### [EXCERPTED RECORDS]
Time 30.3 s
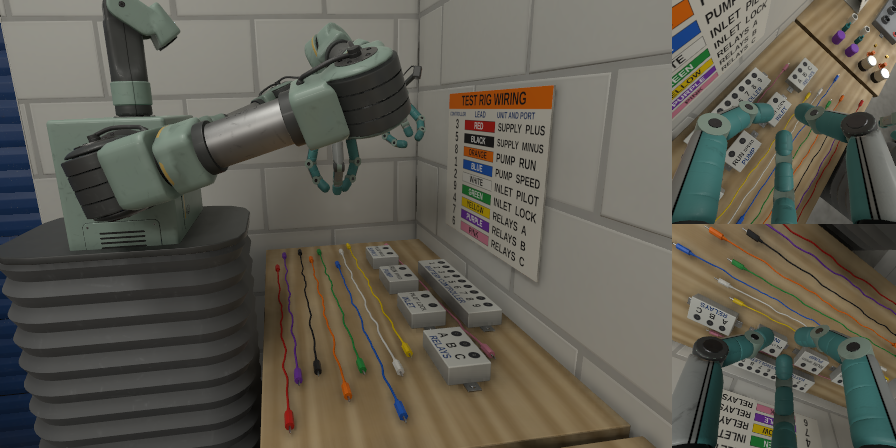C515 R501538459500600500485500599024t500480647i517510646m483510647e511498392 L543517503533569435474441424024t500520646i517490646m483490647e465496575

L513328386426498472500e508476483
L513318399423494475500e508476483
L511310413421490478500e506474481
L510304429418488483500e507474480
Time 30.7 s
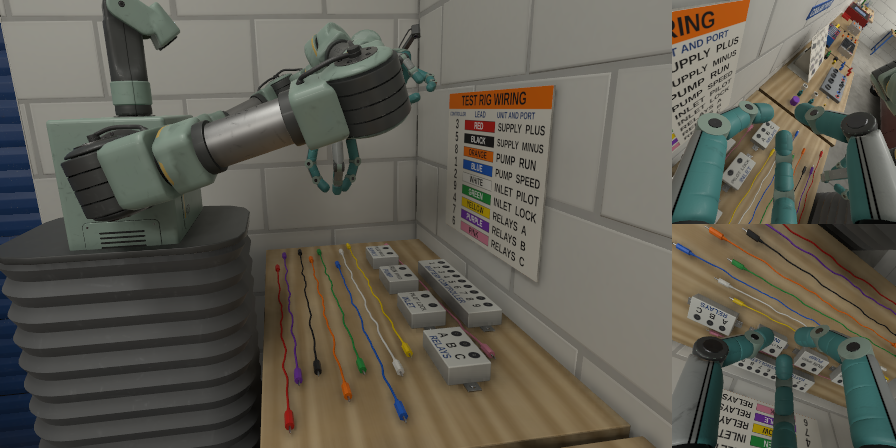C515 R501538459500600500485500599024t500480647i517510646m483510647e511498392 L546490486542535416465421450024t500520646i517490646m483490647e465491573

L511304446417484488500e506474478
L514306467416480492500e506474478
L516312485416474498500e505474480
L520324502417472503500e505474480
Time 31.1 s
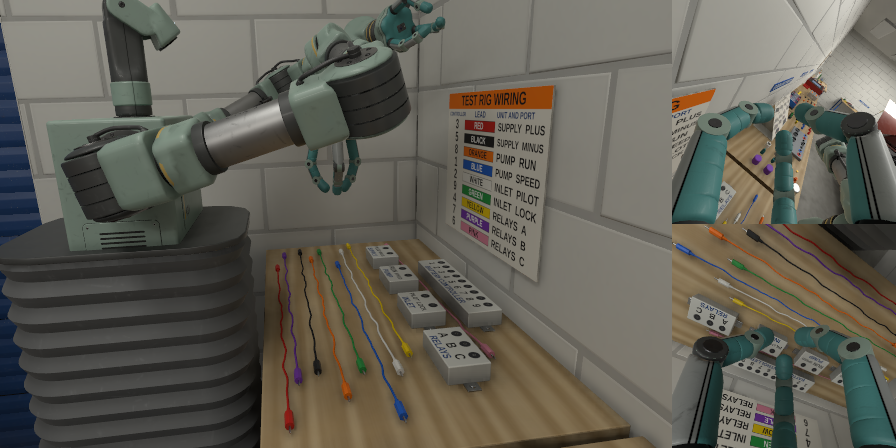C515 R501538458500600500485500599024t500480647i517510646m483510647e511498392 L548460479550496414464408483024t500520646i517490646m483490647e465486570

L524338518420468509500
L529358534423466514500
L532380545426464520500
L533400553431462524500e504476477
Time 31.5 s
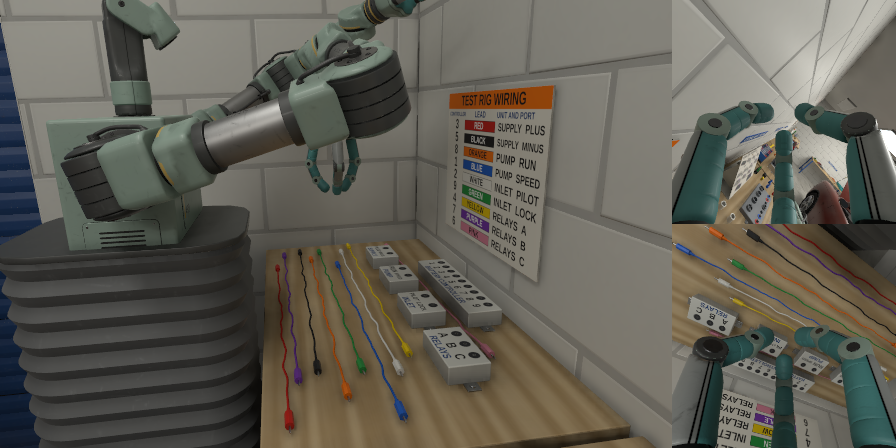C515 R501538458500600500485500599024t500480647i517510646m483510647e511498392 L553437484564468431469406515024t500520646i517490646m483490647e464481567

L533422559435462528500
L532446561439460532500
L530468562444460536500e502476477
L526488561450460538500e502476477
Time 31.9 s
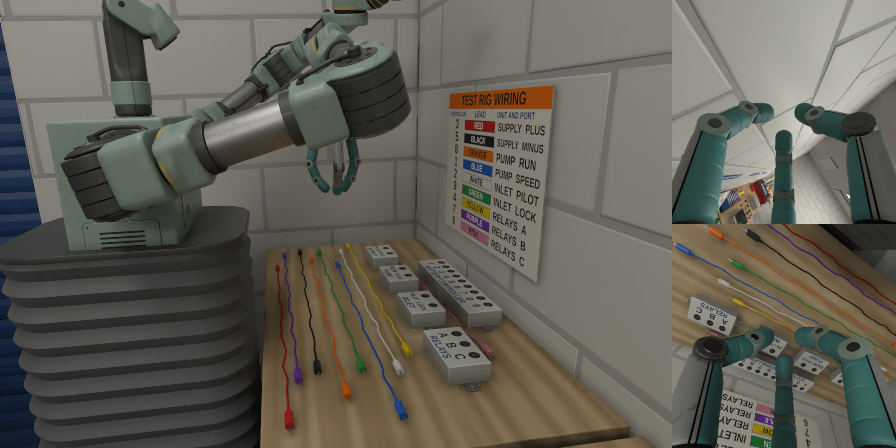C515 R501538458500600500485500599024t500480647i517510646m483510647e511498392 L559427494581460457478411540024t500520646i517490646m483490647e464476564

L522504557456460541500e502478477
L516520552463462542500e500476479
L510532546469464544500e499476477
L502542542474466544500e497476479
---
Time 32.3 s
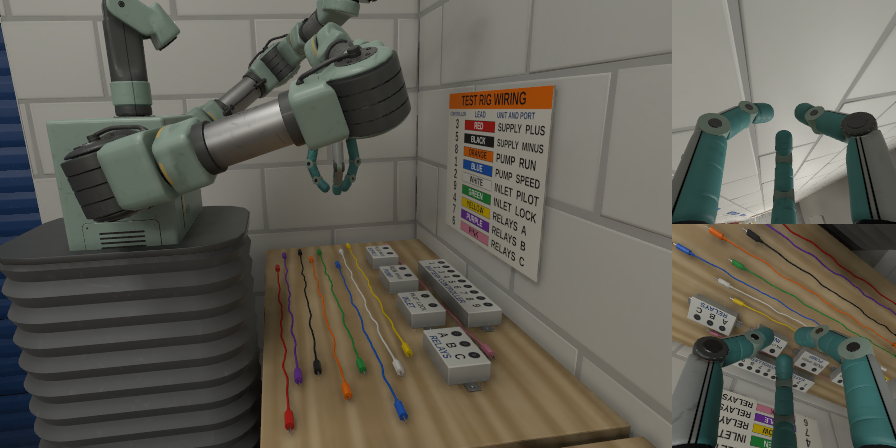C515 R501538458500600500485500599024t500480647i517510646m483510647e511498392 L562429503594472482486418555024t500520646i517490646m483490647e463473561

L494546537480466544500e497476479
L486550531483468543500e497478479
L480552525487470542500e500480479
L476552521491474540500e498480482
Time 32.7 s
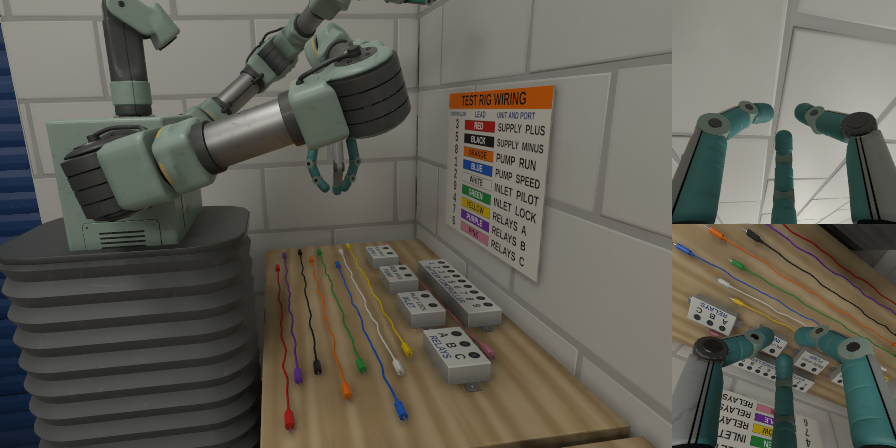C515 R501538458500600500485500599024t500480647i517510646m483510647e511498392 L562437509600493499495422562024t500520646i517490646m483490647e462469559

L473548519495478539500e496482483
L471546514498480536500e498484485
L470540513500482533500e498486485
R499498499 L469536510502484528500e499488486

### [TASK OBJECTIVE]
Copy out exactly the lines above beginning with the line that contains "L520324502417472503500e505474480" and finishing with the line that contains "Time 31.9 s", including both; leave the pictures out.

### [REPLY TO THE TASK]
L520324502417472503500e505474480
Time 31.1 s
C515 R501538458500600500485500599024t500480647i517510646m483510647e511498392 L548460479550496414464408483024t500520646i517490646m483490647e465486570

L524338518420468509500
L529358534423466514500
L532380545426464520500
L533400553431462524500e504476477
Time 31.5 s
C515 R501538458500600500485500599024t500480647i517510646m483510647e511498392 L553437484564468431469406515024t500520646i517490646m483490647e464481567

L533422559435462528500
L532446561439460532500
L530468562444460536500e502476477
L526488561450460538500e502476477
Time 31.9 s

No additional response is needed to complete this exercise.